Deep dive: the flexibility-unlocks-headroom thesis, and where it breaks

The headline of this chapter — ~100 GW of interconnection headroom available at ~0.5% curtailment — is genuinely transformative, but it carries three caveats that separate the thesis from a guaranteed outcome. First, the headroom is locational: the Duke study's 98 GW is concentrated in specific balancing authorities (PJM ~18 GW, MISO ~15 GW, ERCOT/SPP ~10 GW each), and a campus sited in a pocket with no local headroom gets none of it regardless of how flexible it is willing to be. Flexibility unlocks headroom only where headroom exists. Second, the result assumes the curtailment is actually deliverable — that the load can be turned down on the notice the system needs, to the depth it needs, for the duration it needs. A facility that promised 0.5% curtailability but whose workload mix is 90% SLA-bound real-time inference cannot deliver, and a non-deliverable commitment is worse than none. Third, the headroom is a shared, depleting resource: as more loads claim it, the easy curtailment-enabled headroom fills, the curtailment rate required to fit the next load rises, and the early movers capture a one-time advantage the late movers cannot.

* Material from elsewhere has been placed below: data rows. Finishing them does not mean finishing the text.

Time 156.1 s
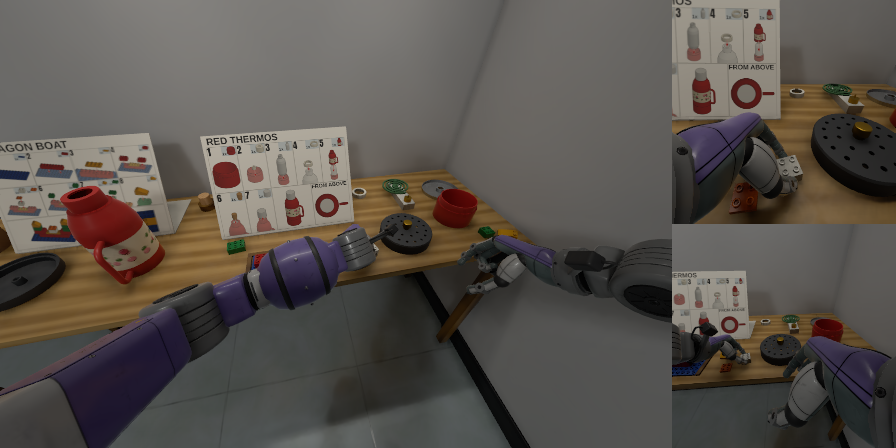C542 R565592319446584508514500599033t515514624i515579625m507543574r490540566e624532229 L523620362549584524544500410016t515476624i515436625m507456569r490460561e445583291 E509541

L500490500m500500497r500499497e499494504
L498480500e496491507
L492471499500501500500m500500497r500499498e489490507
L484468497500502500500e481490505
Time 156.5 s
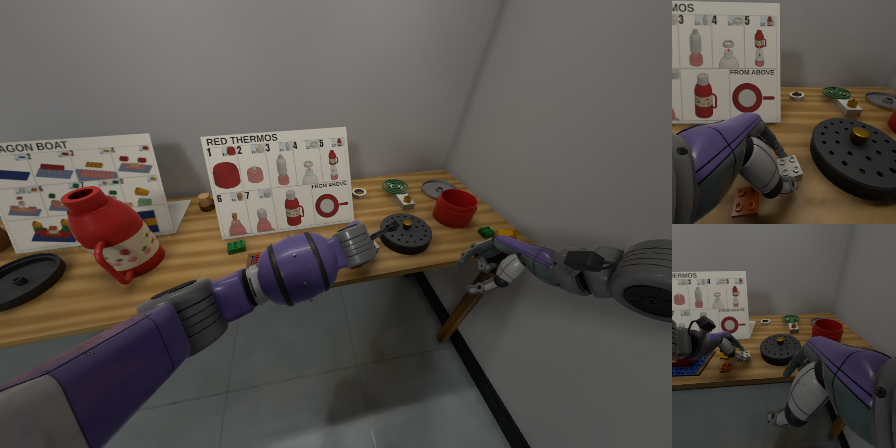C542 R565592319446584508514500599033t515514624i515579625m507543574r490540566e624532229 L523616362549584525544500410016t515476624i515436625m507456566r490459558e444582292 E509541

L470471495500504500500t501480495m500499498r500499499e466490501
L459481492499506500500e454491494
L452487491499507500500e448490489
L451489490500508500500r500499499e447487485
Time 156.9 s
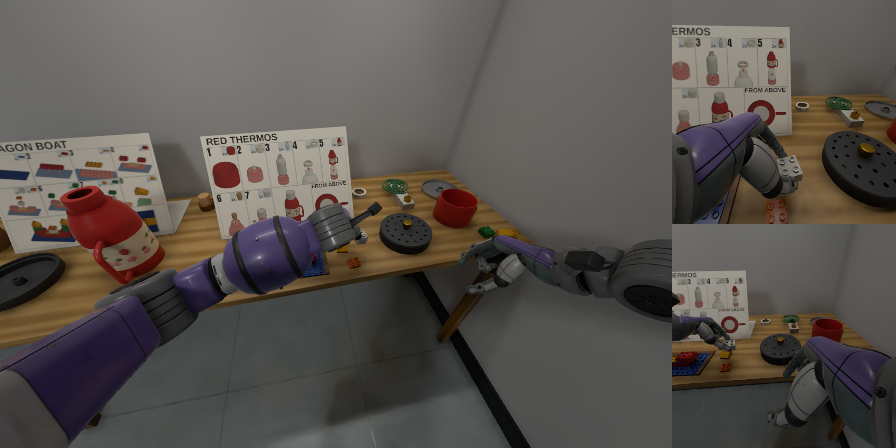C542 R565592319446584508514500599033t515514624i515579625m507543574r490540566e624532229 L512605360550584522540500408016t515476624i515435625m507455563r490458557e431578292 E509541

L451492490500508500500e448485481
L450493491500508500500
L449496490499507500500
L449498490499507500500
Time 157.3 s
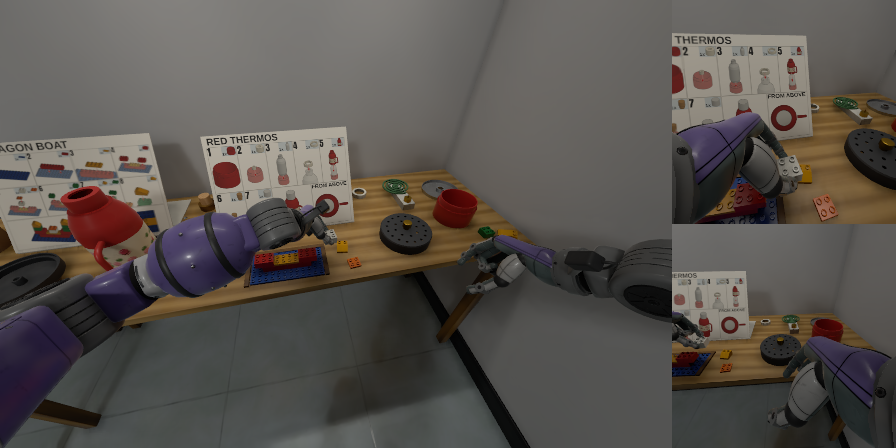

The engineering implication is that the flexibility thesis rewards operators who do three things at scoping time: (1) site into headroom, treating curtailment-enabled headroom as a first-class siting criterion alongside cost and latency; (2) design a workload mix with genuine deferrable slack — enough batch, training, and internal compute that a few dozen curtailment-hours a year cost goodput rather than SLA breaches; and (3) move early, because the headroom is a window that the build-out is racing to close. The grid-interactive engineering that makes a curtailment commitment physically deliverable — ramp rates, ride-through, telemetry to the system operator — is the subject of Chapter 4.10; the financing-downside framing of betting a project on curtailment terms that may tighten is in Chapter 1.8 and Chapter 3.2.

This chapter is the canonical home for flexibility, but it is one node in a web. The interconnection queue and speed-to-power mechanics it accelerates are in Chapter 3.2; the reordered siting hierarchy that should now weight curtailment-enabled headroom is in Chapter 3.1. The physical engineering that makes a flexibility commitment deliverable — ride-through, frequency response, reactive/voltage support toward the POI — is in Chapter 4.10, with the UPS/BESS that backs it in Chapter 4.5 and the LV distribution in Chapter 4.6. The goodput-vs-availability lens that prices a curtailment-hour is in Chapter 12.2; power-aware orchestration that executes the shift lever is in Chapter 16.3. The carbon and 24/7-CFE consequences of the powering strategy are in Chapter 15.3, the disclosure obligations in Chapter 15.7, and the macro power-bound narrative this all serves in Chapter 16.1. The financing downside of underwriting a project on flexibility terms is in Chapter 1.8.